Czy można zalepić dziurkę w sercu w taki sposób jak zalepia się popsutą dętkę w rowerze? Naukowcy z Harvardu właśnie udowodnili, że jest to możliwe. Dla osób, które cierpią w skutek bardzo częstej wady serca - ubytku przegrody międzyprzedsionkowej, ta nowa metoda stanowi ogromną szansę.
Jak pokazały badania, tą wadę serca można operować w sposób mało inwazyjny, przy użyciu metody, w której najważniejsza rolę odgrywa właściwie dobrany klej.
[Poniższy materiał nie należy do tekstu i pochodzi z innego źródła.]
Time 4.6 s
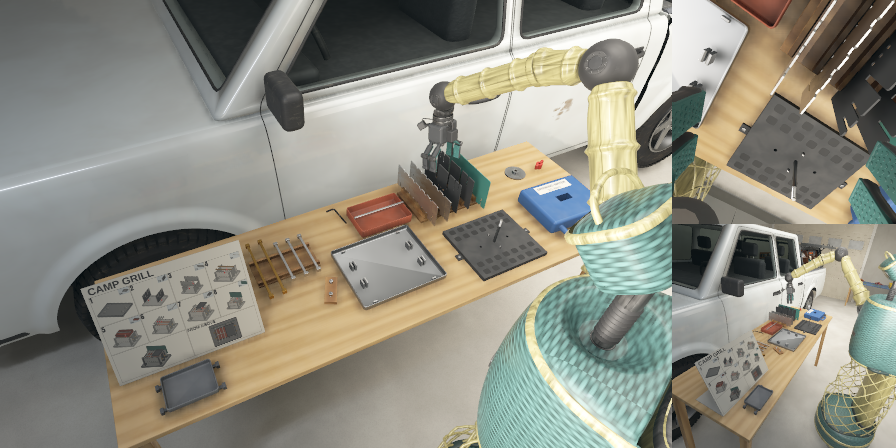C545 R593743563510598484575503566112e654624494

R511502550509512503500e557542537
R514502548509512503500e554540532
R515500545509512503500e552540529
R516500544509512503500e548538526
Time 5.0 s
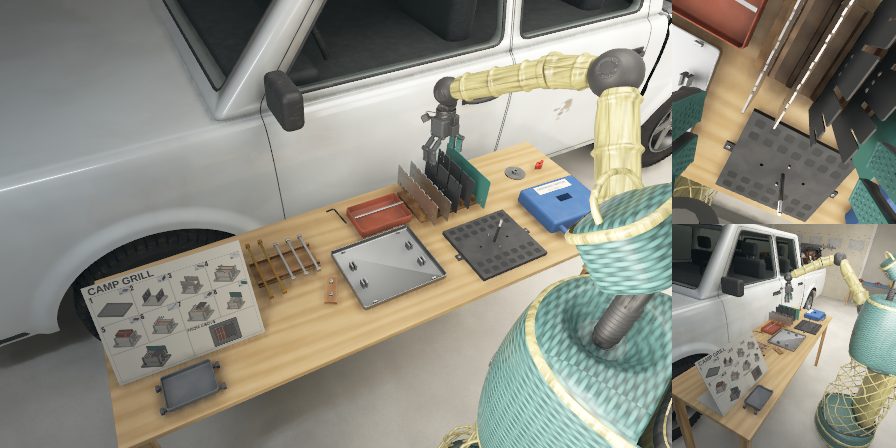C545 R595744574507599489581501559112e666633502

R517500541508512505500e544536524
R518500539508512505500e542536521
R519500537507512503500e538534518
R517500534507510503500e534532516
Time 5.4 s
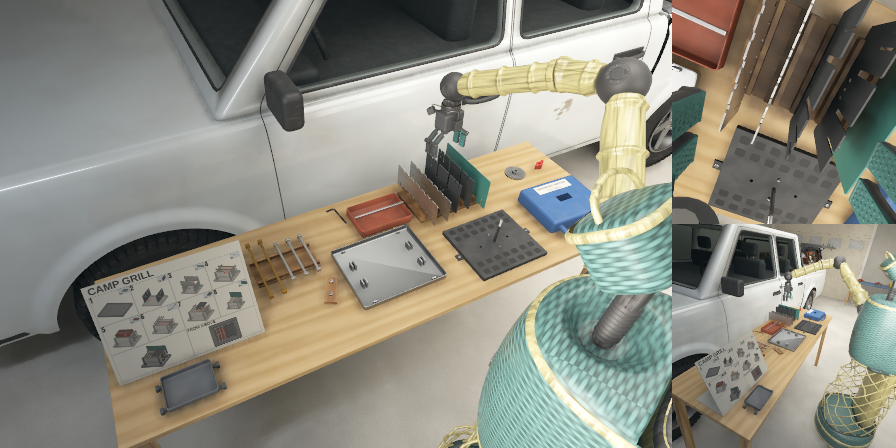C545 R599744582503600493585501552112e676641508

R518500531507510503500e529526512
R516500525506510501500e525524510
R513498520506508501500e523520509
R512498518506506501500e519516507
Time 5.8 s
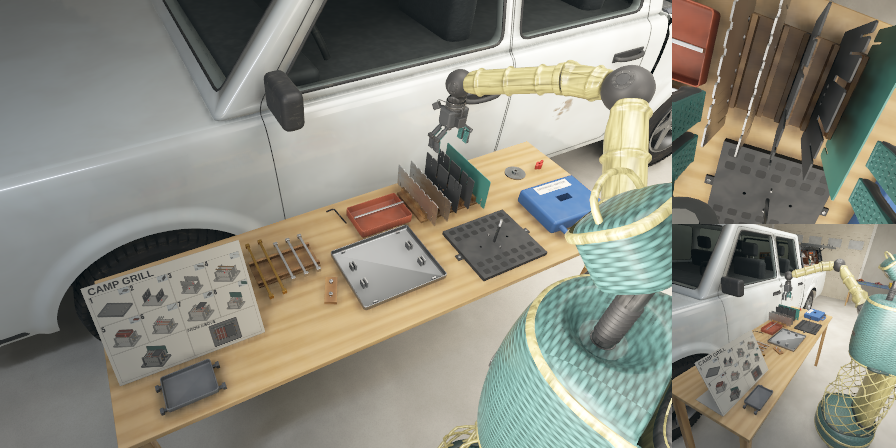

Naukowcy z Uniwersytetu Harvarda z Ellen Roche na czele wykonali operacje na świni. Poprzez nieduże nacięcie na skórze wprowadzona została łatka na długiej rurce, po dotarciu do serca została ono przebite, tak aby umożliwić dostanie się do przegrody międzyprzedsionkowej. Łatka, posmarowana specjalnie dobranym klejem tężejącym pod wpływem promieni UV umieszczona była między dwoma balonikami. Po odpowiednim umiejscowieniu łatki, baloniki zostały nadmuchane, co sprawiło, ze łatka została unieruchomiona. W następnej kolejności poprzez światłowód wysłane zostały promienie UV, które doprowadziły klej do stężenia.
W czasie zabiegu serce świni nie przestawało bić. Naukowcy twierdzą, że operacja zakończyła się całkowitym sukcesem. Pozostało tylko oczekiwanie na dalszy efekt, bowiem ostatecznie łatka powinna się rozpuścić, a zastąpić ją ma żywa tkanka. Wtedy okaże się, czy wszystko uda się zgodnie z planem. Jeśli się powiedzie, to otrzymamy nową, metodę leczenia tej popularnej wady serca. Będzie ona mało inwazyjna i nie będzie pozostawiała ciał obcych w organizmie pacjenta.
Efekt badań naukowców z Harvardu opublikowany został w piśmie „Science Translational Medicine”.